= Orari Bridge =

Orari Bridge is a small settlement north of Geraldine, New Zealand on the south side of the Orari River. The Orari Bridge is located several kilometers upstream of the township of Orari on State Highway 79. Where the road crosses the river there is a one-laned bridge which is often subject to congestion. The Geraldine Community Board has appealed for the bridge to be converted from a one lane bridge to a two lane to minimize congestion and improve safety. The New Zealand Transport Agency has yet to commit funds to enable this to happen. In December 2019, calls continue for the bridge to be converged to a two lane bridge urgently.
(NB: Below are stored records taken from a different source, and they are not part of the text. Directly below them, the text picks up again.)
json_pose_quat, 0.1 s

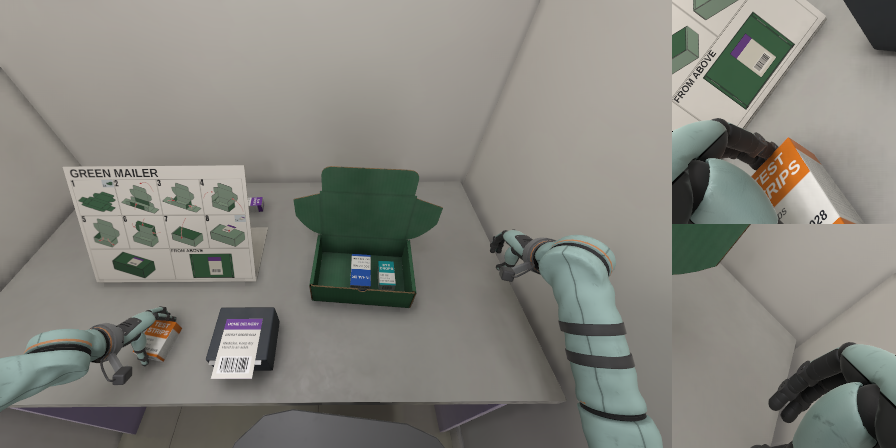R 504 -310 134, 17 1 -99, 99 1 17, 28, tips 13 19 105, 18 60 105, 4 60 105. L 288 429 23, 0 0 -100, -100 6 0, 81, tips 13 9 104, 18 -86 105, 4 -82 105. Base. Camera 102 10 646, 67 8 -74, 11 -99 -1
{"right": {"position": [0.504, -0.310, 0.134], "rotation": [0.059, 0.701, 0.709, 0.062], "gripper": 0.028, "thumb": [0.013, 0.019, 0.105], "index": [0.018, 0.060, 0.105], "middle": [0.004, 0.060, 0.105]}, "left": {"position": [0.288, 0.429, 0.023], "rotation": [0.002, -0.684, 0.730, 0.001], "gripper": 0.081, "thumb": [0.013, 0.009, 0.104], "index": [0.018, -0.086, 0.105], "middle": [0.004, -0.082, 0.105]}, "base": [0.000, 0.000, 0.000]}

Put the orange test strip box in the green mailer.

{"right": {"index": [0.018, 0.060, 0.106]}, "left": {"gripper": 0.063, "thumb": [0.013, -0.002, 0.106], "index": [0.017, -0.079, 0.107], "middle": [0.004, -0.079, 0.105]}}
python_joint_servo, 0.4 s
Two people sustained moderate injuries in a crash on the bridge in July 2020. The National Party in September 2020 said that they would commit to converted the Orari Bridge to a two lane structure.
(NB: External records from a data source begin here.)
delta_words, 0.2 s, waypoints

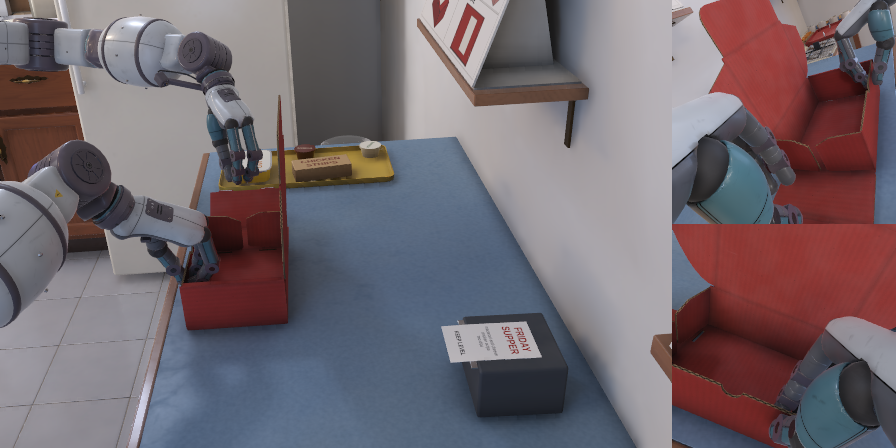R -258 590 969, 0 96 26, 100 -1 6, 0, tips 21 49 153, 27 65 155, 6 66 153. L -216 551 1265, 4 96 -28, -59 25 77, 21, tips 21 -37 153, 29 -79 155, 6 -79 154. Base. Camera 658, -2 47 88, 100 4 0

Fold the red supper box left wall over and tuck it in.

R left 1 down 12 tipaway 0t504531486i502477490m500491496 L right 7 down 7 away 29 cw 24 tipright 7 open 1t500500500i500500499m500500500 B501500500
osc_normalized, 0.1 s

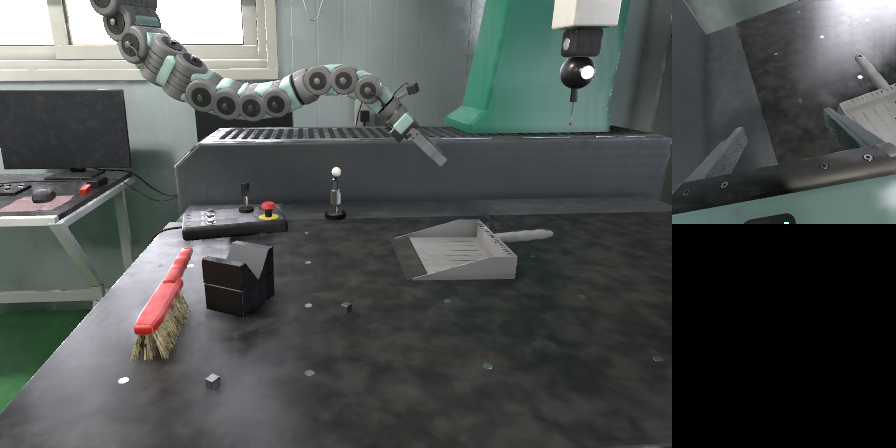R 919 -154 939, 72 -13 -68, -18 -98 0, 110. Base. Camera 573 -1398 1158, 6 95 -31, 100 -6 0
A nearby popular mountain bike track meets the bridge at Orari Bridge.

== Buildings ==

=== Orari Bridge School ===
The Orari Bridge School was opened in 1881 using half of the remaining building from the nearby closed Waihi Bush School. The school was burned down in 1905 but rebuilt. The school closed permanently in 1996. It is now home to a holiday park.

=== Orari Bridge Hall ===
The light green Orari Bridge Hall was a notable landmark for motorists driving on State Highway 79. The hall was constructed in 1922 to serve the various needs of the community. The hall was put up for sale in 2009 and a recently constructed private residence is now situated on the halls previous location.